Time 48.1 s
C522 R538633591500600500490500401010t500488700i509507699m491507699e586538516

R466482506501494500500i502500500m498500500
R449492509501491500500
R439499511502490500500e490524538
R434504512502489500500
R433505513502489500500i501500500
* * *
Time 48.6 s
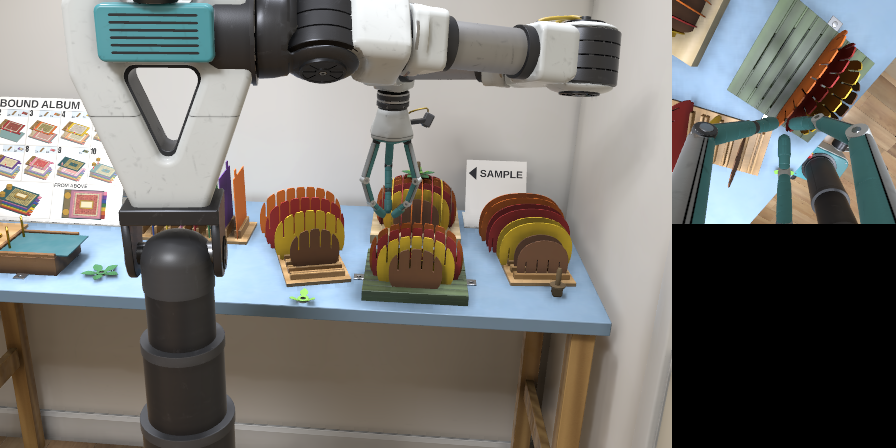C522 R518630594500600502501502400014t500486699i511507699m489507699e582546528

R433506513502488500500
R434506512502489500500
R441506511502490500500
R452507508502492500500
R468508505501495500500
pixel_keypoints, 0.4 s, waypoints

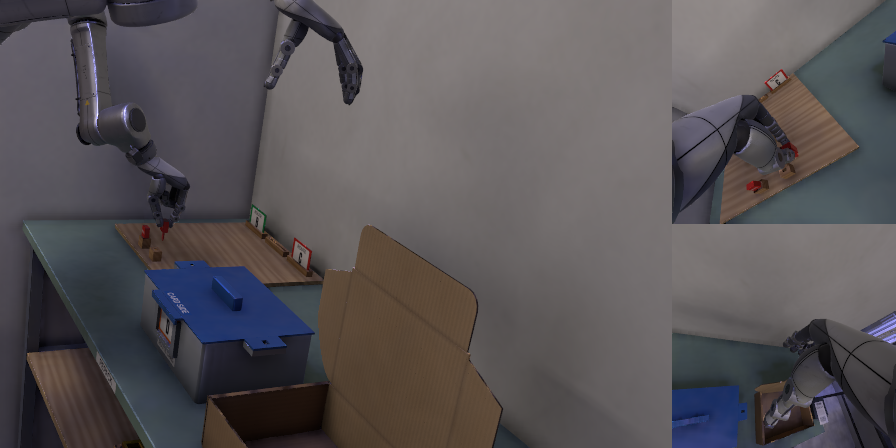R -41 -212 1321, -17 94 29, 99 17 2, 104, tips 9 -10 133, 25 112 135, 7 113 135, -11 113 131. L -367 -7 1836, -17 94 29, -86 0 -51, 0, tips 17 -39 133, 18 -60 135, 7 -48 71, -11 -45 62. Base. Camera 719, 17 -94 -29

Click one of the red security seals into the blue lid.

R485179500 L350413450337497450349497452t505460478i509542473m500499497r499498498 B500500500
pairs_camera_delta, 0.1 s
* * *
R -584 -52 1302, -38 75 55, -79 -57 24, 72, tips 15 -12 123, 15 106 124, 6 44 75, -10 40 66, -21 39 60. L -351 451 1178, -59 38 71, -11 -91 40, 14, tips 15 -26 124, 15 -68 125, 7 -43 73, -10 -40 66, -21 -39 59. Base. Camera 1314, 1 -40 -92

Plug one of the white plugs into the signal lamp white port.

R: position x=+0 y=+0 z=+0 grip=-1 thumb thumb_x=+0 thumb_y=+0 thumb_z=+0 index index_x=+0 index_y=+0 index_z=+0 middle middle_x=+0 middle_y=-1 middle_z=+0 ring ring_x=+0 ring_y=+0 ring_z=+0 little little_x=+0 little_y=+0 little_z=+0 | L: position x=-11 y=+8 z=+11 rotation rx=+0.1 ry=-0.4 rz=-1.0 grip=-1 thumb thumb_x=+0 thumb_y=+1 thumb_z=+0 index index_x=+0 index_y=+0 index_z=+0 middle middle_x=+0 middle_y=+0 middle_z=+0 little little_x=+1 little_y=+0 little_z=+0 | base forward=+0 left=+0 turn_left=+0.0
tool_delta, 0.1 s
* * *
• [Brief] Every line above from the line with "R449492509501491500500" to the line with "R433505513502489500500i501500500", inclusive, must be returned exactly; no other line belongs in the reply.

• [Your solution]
R449492509501491500500
R439499511502490500500e490524538
R434504512502489500500
R433505513502489500500i501500500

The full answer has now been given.